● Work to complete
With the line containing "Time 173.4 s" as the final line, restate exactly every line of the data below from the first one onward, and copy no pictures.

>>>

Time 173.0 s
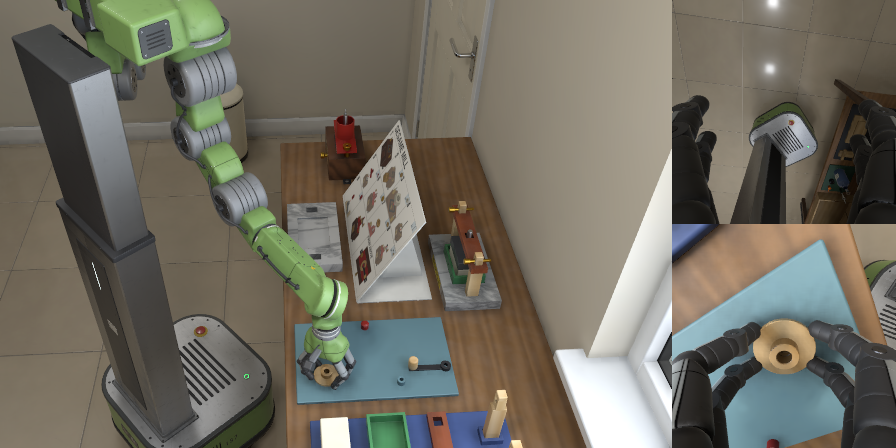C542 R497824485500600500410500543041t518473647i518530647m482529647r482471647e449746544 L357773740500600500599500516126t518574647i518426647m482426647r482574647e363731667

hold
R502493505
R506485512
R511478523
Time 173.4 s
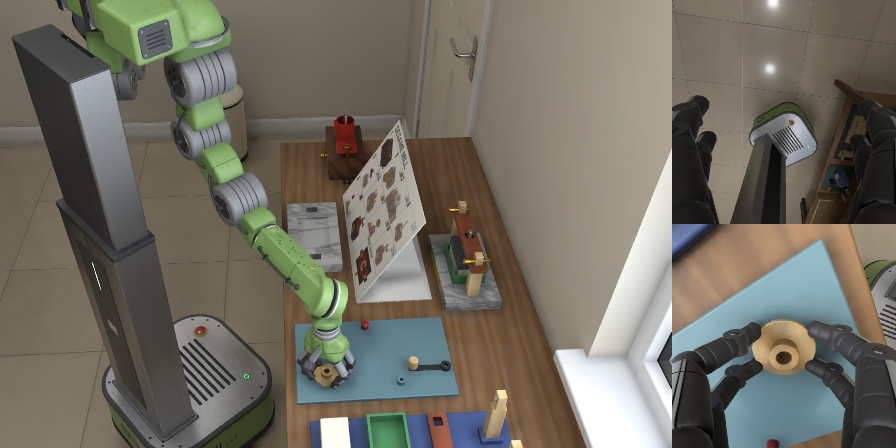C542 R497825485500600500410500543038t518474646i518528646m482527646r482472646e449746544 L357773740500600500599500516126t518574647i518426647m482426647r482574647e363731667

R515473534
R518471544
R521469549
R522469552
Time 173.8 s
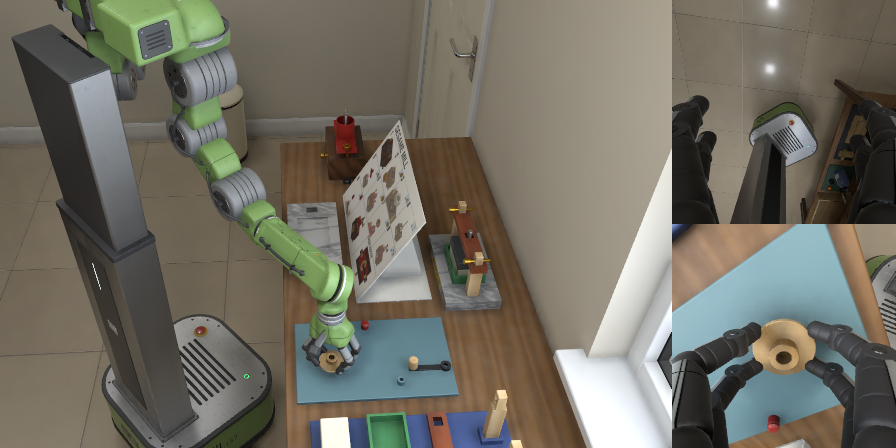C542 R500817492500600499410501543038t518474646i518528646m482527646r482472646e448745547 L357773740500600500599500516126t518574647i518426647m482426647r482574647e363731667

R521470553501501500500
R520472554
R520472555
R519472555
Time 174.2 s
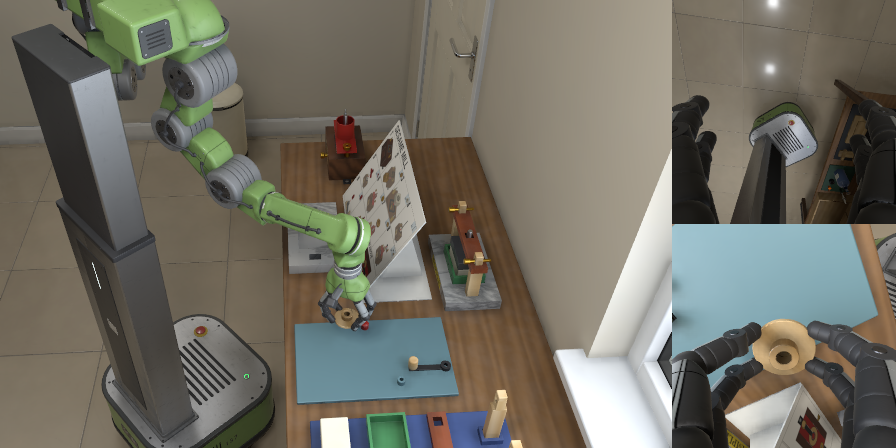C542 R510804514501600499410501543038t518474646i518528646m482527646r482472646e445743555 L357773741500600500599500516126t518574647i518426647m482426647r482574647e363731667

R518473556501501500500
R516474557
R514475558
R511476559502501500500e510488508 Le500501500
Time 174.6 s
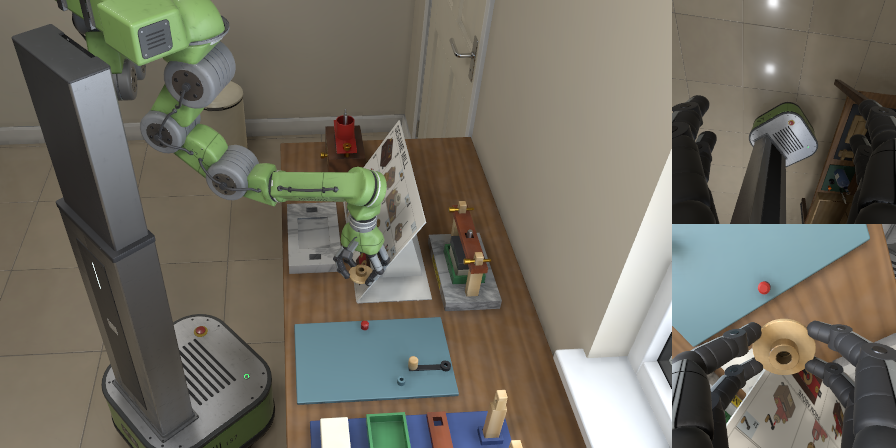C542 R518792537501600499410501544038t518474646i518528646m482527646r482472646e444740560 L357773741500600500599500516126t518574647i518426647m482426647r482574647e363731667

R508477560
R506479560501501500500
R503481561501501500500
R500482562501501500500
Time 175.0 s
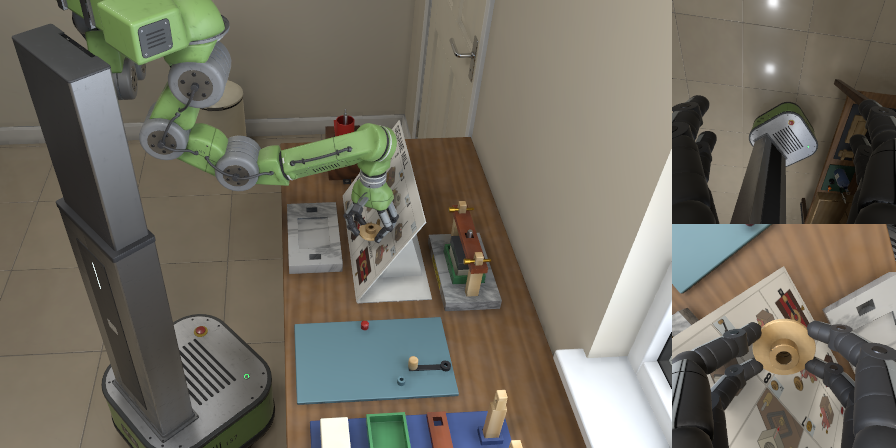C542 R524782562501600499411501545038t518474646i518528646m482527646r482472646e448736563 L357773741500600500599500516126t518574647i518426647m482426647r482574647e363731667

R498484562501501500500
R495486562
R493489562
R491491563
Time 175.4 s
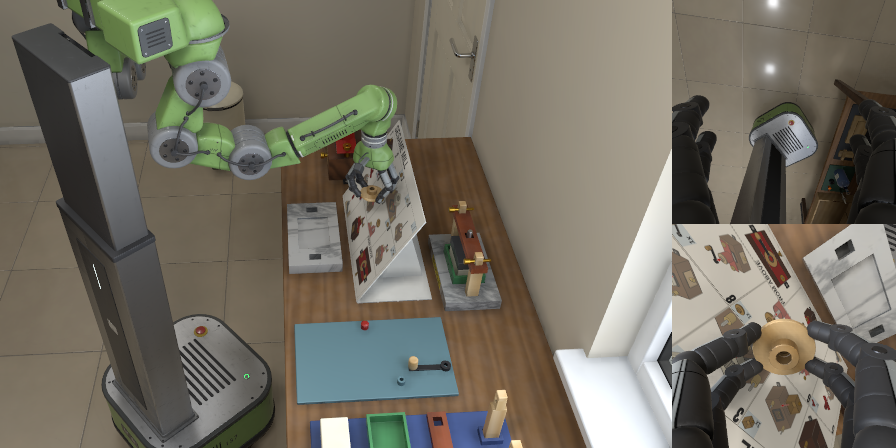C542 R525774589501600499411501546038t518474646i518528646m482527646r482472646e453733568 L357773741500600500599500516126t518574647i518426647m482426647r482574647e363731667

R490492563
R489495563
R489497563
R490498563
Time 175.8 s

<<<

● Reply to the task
Time 173.0 s
C542 R497824485500600500410500543041t518473647i518530647m482529647r482471647e449746544 L357773740500600500599500516126t518574647i518426647m482426647r482574647e363731667

hold
R502493505
R506485512
R511478523
Time 173.4 s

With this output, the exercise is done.